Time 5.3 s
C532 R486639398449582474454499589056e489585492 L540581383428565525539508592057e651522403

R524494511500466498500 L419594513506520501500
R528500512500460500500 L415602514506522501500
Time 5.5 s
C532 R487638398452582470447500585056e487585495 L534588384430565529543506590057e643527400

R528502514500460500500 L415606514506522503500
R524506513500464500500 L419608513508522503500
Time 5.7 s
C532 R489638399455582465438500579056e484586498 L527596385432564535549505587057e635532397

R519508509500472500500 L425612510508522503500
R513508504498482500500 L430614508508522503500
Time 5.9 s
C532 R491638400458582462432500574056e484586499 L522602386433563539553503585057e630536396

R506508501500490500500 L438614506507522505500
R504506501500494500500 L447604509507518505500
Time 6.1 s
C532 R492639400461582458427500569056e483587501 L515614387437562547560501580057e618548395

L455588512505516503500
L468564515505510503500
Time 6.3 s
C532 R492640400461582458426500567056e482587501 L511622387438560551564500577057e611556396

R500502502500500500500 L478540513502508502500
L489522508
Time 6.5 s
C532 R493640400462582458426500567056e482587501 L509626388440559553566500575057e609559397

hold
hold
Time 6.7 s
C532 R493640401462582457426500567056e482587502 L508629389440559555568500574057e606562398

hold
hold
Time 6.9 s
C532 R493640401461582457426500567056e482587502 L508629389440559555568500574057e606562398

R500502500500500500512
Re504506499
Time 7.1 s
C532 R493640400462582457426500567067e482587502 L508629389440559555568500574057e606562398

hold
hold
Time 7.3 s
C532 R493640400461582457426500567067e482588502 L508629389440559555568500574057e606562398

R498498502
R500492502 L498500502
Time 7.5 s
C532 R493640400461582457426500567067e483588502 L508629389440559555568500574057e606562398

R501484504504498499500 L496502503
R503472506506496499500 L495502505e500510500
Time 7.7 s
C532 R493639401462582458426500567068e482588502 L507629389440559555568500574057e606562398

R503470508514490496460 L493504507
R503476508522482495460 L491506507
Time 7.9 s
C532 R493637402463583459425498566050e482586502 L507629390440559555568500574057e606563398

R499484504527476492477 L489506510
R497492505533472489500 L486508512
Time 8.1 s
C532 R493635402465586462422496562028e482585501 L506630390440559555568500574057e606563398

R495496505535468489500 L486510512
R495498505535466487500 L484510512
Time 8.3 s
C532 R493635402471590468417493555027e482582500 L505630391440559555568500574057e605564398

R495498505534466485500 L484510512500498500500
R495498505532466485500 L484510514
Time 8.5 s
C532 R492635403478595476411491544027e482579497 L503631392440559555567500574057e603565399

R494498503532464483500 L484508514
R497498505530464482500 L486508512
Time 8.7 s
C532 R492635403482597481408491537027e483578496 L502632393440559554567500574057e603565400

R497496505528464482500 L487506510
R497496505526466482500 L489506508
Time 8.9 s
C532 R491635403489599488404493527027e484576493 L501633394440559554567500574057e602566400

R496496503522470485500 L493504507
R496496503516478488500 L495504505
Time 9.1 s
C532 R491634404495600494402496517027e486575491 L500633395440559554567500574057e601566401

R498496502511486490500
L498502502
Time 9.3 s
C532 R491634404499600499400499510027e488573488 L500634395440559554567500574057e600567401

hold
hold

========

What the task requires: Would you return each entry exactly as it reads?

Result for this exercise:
Time 5.3 s
C532 R486639398449582474454499589056e489585492 L540581383428565525539508592057e651522403

R524494511500466498500 L419594513506520501500
R528500512500460500500 L415602514506522501500
Time 5.5 s
C532 R487638398452582470447500585056e487585495 L534588384430565529543506590057e643527400

R528502514500460500500 L415606514506522503500
R524506513500464500500 L419608513508522503500
Time 5.7 s
C532 R489638399455582465438500579056e484586498 L527596385432564535549505587057e635532397

R519508509500472500500 L425612510508522503500
R513508504498482500500 L430614508508522503500
Time 5.9 s
C532 R491638400458582462432500574056e484586499 L522602386433563539553503585057e630536396

R506508501500490500500 L438614506507522505500
R504506501500494500500 L447604509507518505500
Time 6.1 s
C532 R492639400461582458427500569056e483587501 L515614387437562547560501580057e618548395

L455588512505516503500
L468564515505510503500
Time 6.3 s
C532 R492640400461582458426500567056e482587501 L511622387438560551564500577057e611556396

R500502502500500500500 L478540513502508502500
L489522508
Time 6.5 s
C532 R493640400462582458426500567056e482587501 L509626388440559553566500575057e609559397

hold
hold
Time 6.7 s
C532 R493640401462582457426500567056e482587502 L508629389440559555568500574057e606562398

hold
hold
Time 6.9 s
C532 R493640401461582457426500567056e482587502 L508629389440559555568500574057e606562398

R500502500500500500512
Re504506499
Time 7.1 s
C532 R493640400462582457426500567067e482587502 L508629389440559555568500574057e606562398

hold
hold
Time 7.3 s
C532 R493640400461582457426500567067e482588502 L508629389440559555568500574057e606562398

R498498502
R500492502 L498500502
Time 7.5 s
C532 R493640400461582457426500567067e483588502 L508629389440559555568500574057e606562398

R501484504504498499500 L496502503
R503472506506496499500 L495502505e500510500
Time 7.7 s
C532 R493639401462582458426500567068e482588502 L507629389440559555568500574057e606562398

R503470508514490496460 L493504507
R503476508522482495460 L491506507
Time 7.9 s
C532 R493637402463583459425498566050e482586502 L507629390440559555568500574057e606563398

R499484504527476492477 L489506510
R497492505533472489500 L486508512
Time 8.1 s
C532 R493635402465586462422496562028e482585501 L506630390440559555568500574057e606563398

R495496505535468489500 L486510512
R495498505535466487500 L484510512
Time 8.3 s
C532 R493635402471590468417493555027e482582500 L505630391440559555568500574057e605564398

R495498505534466485500 L484510512500498500500
R495498505532466485500 L484510514
Time 8.5 s
C532 R492635403478595476411491544027e482579497 L503631392440559555567500574057e603565399

R494498503532464483500 L484508514
R497498505530464482500 L486508512
Time 8.7 s
C532 R492635403482597481408491537027e483578496 L502632393440559554567500574057e603565400

R497496505528464482500 L487506510
R497496505526466482500 L489506508
Time 8.9 s
C532 R491635403489599488404493527027e484576493 L501633394440559554567500574057e602566400

R496496503522470485500 L493504507
R496496503516478488500 L495504505
Time 9.1 s
C532 R491634404495600494402496517027e486575491 L500633395440559554567500574057e601566401

R498496502511486490500
L498502502
Time 9.3 s
C532 R491634404499600499400499510027e488573488 L500634395440559554567500574057e600567401

hold
hold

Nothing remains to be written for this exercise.